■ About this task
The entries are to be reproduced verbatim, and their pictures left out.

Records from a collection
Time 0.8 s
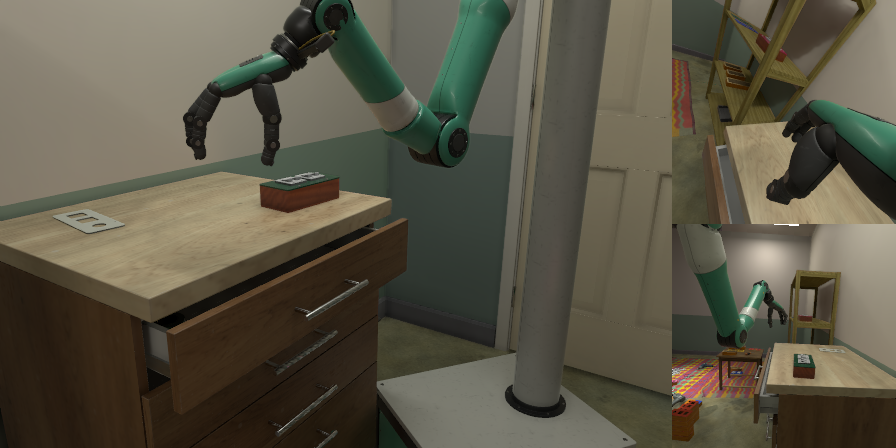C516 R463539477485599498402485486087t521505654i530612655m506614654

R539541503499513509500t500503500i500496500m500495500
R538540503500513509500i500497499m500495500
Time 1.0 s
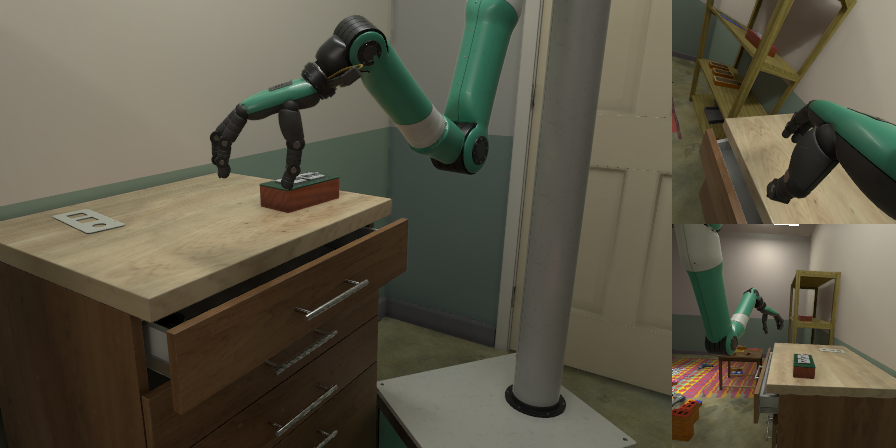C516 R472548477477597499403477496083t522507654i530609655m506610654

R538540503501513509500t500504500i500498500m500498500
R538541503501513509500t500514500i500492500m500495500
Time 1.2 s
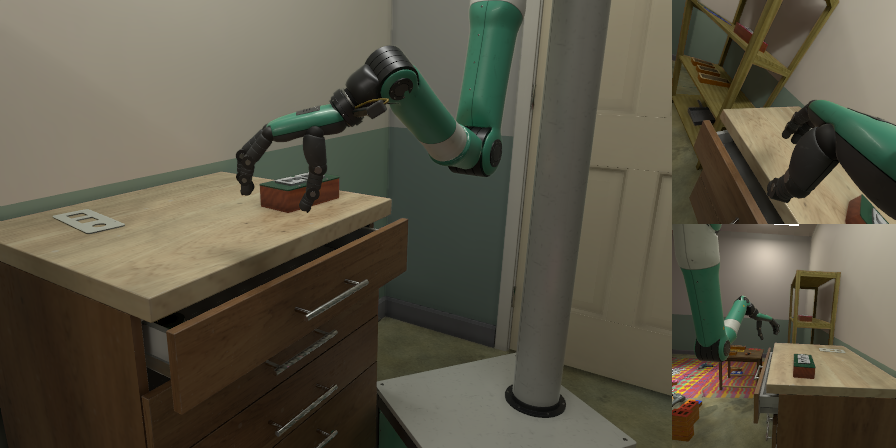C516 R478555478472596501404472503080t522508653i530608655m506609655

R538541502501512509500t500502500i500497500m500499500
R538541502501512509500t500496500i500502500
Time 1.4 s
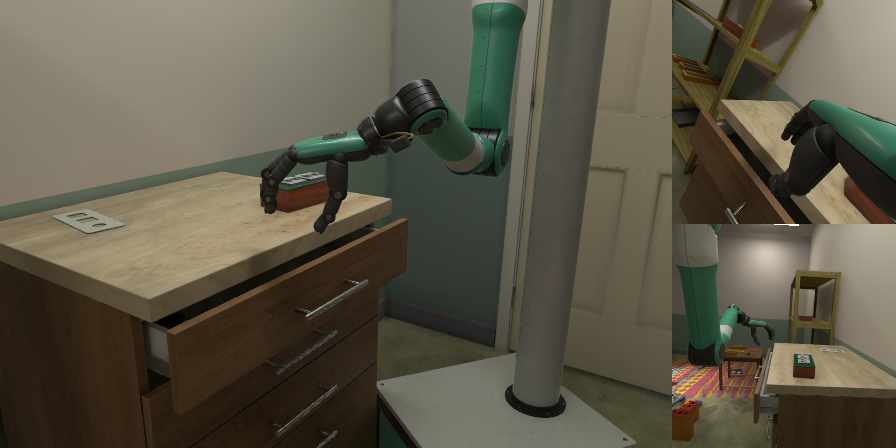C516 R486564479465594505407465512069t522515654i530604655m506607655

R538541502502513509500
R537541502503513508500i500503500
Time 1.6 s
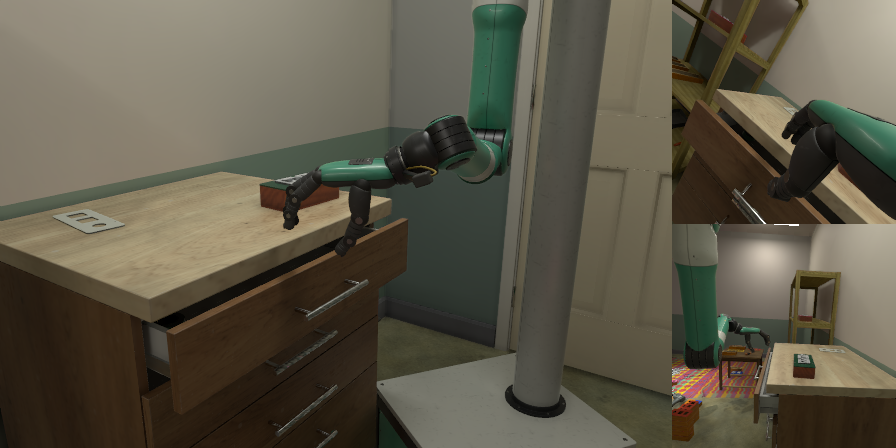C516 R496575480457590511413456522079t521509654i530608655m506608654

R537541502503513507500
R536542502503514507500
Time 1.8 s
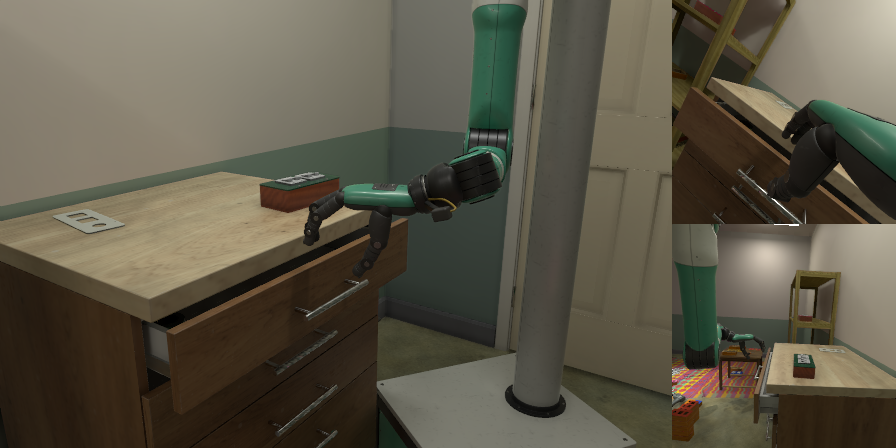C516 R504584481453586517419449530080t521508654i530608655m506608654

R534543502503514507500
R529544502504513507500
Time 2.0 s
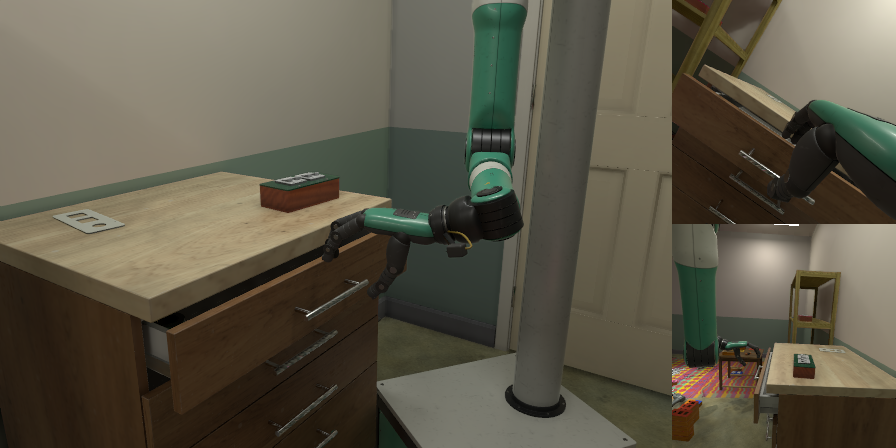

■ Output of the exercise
Time 0.8 s
C516 R463539477485599498402485486087t521505654i530612655m506614654

R539541503499513509500t500503500i500496500m500495500
R538540503500513509500i500497499m500495500
Time 1.0 s
C516 R472548477477597499403477496083t522507654i530609655m506610654

R538540503501513509500t500504500i500498500m500498500
R538541503501513509500t500514500i500492500m500495500
Time 1.2 s
C516 R478555478472596501404472503080t522508653i530608655m506609655

R538541502501512509500t500502500i500497500m500499500
R538541502501512509500t500496500i500502500
Time 1.4 s
C516 R486564479465594505407465512069t522515654i530604655m506607655

R538541502502513509500
R537541502503513508500i500503500
Time 1.6 s
C516 R496575480457590511413456522079t521509654i530608655m506608654

R537541502503513507500
R536542502503514507500
Time 1.8 s
C516 R504584481453586517419449530080t521508654i530608655m506608654

R534543502503514507500
R529544502504513507500
Time 2.0 s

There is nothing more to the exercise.